2009 Princeton University Math Competition, 5
Tags: inequalities
Suppose that for some positive integer $n$, the first two digits of $5^n$ and $2^n$ are identical. Suppose the first two digits are $a$ and $b$ in this order. Find the two-digit number $\overline{ab}$.

2014 France Team Selection Test, 6
Tags: inequalities
Let $n$ be a positive integer and $x_1,x_2,\ldots,x_n$ be positive reals.

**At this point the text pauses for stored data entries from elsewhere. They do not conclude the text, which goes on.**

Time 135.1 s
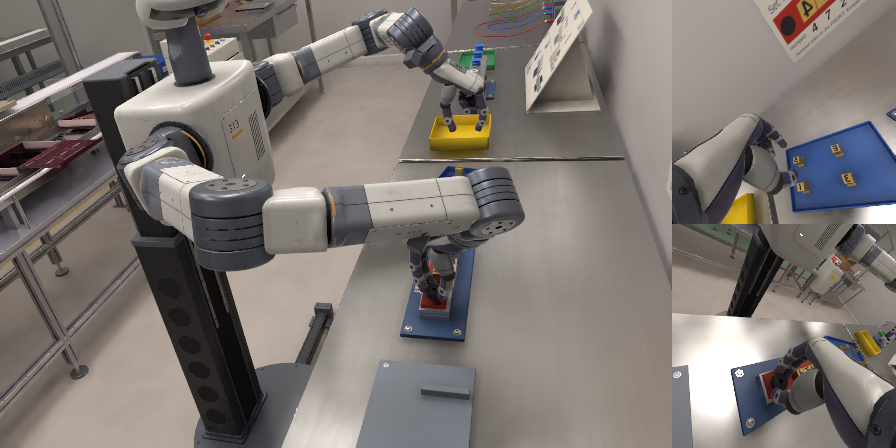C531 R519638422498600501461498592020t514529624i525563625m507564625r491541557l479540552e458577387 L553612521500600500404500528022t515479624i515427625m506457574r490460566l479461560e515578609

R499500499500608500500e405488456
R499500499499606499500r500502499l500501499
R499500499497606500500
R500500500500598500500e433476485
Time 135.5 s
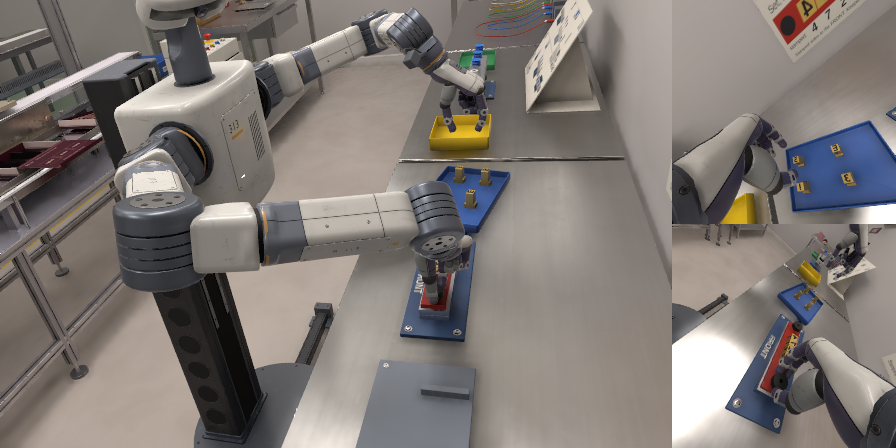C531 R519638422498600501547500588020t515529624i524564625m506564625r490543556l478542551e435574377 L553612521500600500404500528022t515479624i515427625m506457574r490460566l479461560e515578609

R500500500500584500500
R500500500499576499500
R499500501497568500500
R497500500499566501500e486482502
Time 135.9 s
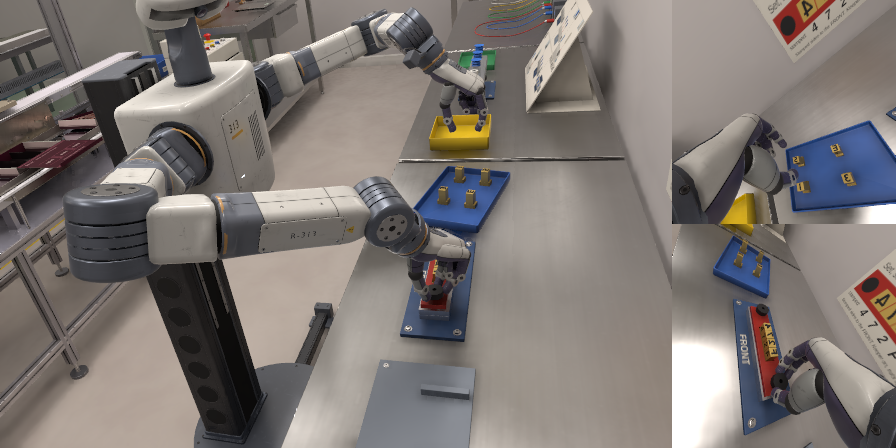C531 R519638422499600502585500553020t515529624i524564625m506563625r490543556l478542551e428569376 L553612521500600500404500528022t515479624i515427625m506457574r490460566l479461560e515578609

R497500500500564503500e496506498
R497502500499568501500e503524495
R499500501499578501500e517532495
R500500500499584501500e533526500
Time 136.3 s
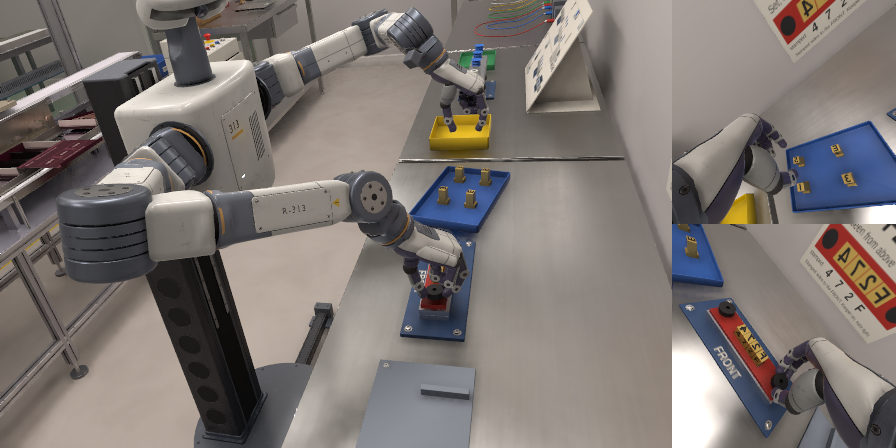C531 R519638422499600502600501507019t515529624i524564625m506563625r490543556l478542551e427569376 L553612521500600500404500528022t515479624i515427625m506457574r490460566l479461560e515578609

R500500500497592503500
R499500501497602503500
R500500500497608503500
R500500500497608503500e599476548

Show that there are numbers $a_1,a_2,\ldots, a_n \in \{-1,1\}$ such that the following holds: \[a_1x_1^2+a_2x_2^2+\cdots+a_nx_n^2 \ge (a_1x_1+a_2x_2 +\cdots+a_nx_n)^2\]

1983 National High School Mathematics League, 8
Tags: geometry , inequalities , circumcircle
For any $\triangle ABC$, its girth is$l$, its circumradius is$R$, its inscribed radius is $r$.Which one is true? $\text{(A)}l>R+r\qquad\text{(B)}l\leq R+r\qquad\text{(C)}\frac{l}{6}<R+r<6l\qquad\text{(D)}$None above

1999 USAMO, 4
Tags: function , inequalities
Let $a_{1}, a_{2}, \dots, a_{n}$ ($n > 3$) be real numbers such that \[ a_{1} + a_{2} + \cdots + a_{n} \geq n \qquad \mbox{and} \qquad a_{1}^{2} + a_{2}^{2} + \cdots + a_{n}^{2} \geq n^{2}. \] Prove that $\max(a_{1}, a_{2}, \dots, a_{n}) \geq 2$.

1976 Swedish Mathematical Competition, 5
Tags: analysis , inequalities , function , algebra
$f(x)$ is defined for $x \geq 0$ and has a continuous derivative. It satisfies $f(0)=1$, $f'(0)=0$ and $(1+f(x))f''(x)=1+x$. Show that $f$ is increasing and that $f(1) \leq 4/3$.